Multi-Objective Optimization of Combined Heat and Power Industrial Microgrid

Abstract

With the advent of distributed energy resources (DERs), such as solar photovoltaic (PV), distributed storages (DSs), and combined heat and power (CHP) generators, an opportunity was given to various customers to be satisfied with their local electricity and heat providers. Microgrid is a small-scale, localized power network that encompasses DERs, loads, and controllers. Microgrids could be a promising alternative for the conventional power system to solve environmental and economic concerns. Recently, CHP-based microgrids have widely attracted attention due to the cost effectiveness and pollution reduction.

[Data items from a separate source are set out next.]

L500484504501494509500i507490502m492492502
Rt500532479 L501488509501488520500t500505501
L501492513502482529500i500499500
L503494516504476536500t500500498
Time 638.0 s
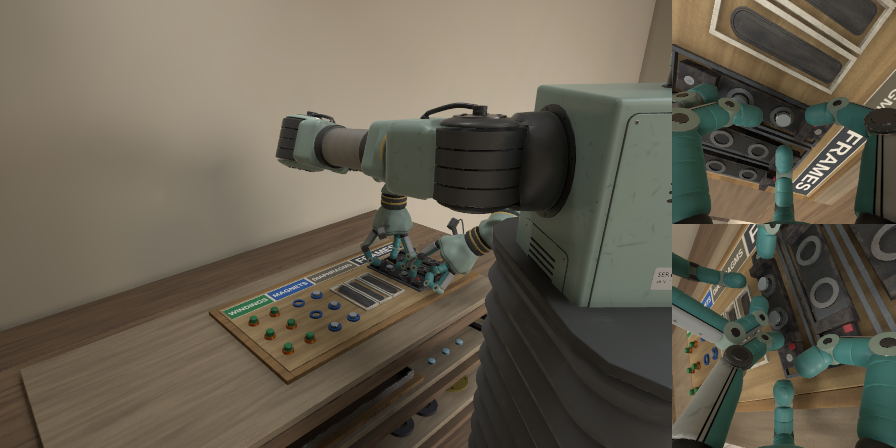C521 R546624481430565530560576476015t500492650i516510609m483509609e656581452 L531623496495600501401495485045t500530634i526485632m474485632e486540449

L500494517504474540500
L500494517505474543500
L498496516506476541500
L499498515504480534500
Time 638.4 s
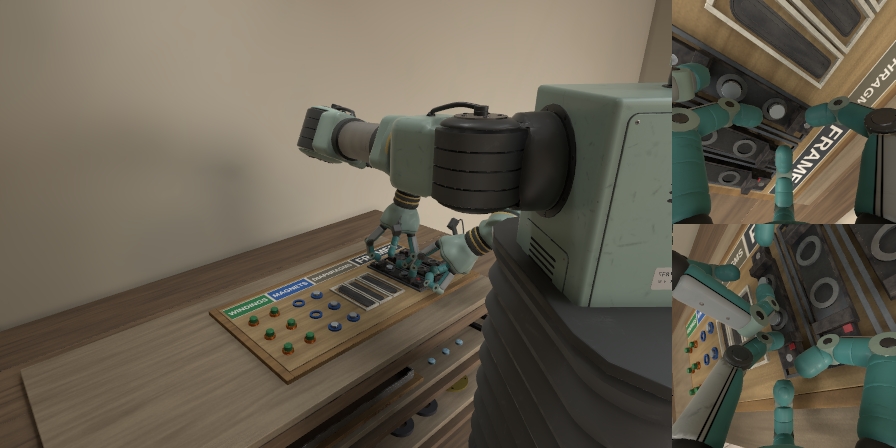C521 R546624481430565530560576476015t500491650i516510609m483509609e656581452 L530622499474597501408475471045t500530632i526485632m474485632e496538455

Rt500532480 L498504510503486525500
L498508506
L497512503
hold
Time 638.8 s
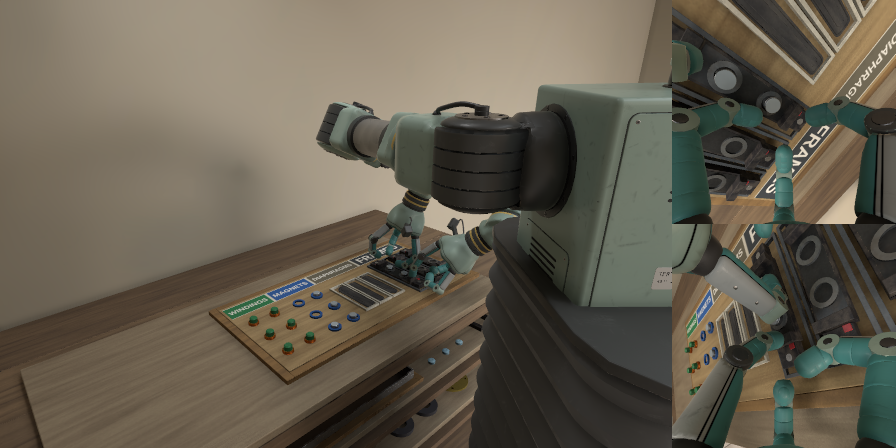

Most of the recent studies attempted to simplify microgrid components, loads, and constraints to decrease the analysis complexity; however, in this work, a comprehensive study of an industrial microgrid (IMG) comprising natural gas-based CHPs with different generation limits, PVs with intermittent outputs, PV storages, and boilers is taken into the consideration to totally satisfy variant electrical and heat demand over 24-hour period. Emission and cost are conflicting concerns in microgrid generation scheduling optimization and simultaneous optimization of these objectives was challenging. Optimization process is viable using various algorithms and techniques. Among all different approaches, NSGA-II and PSO are among the top-rated algorithms. In this innovative study, NSGA-II and PSO have been developed to reduce cost and emission objectives simultaneously with applying the most critical constraints and variable loads. The practical ability of the optimization process using the applied algorithms are demonstrated by analyzing two scenarios at the presence and absence of PV systems. Although both methods could satisfy electrical and thermal demands, the NSGA-II presented an improved solution compared to PSO method. Also, PV system effect on cost and pollution reduction was significant.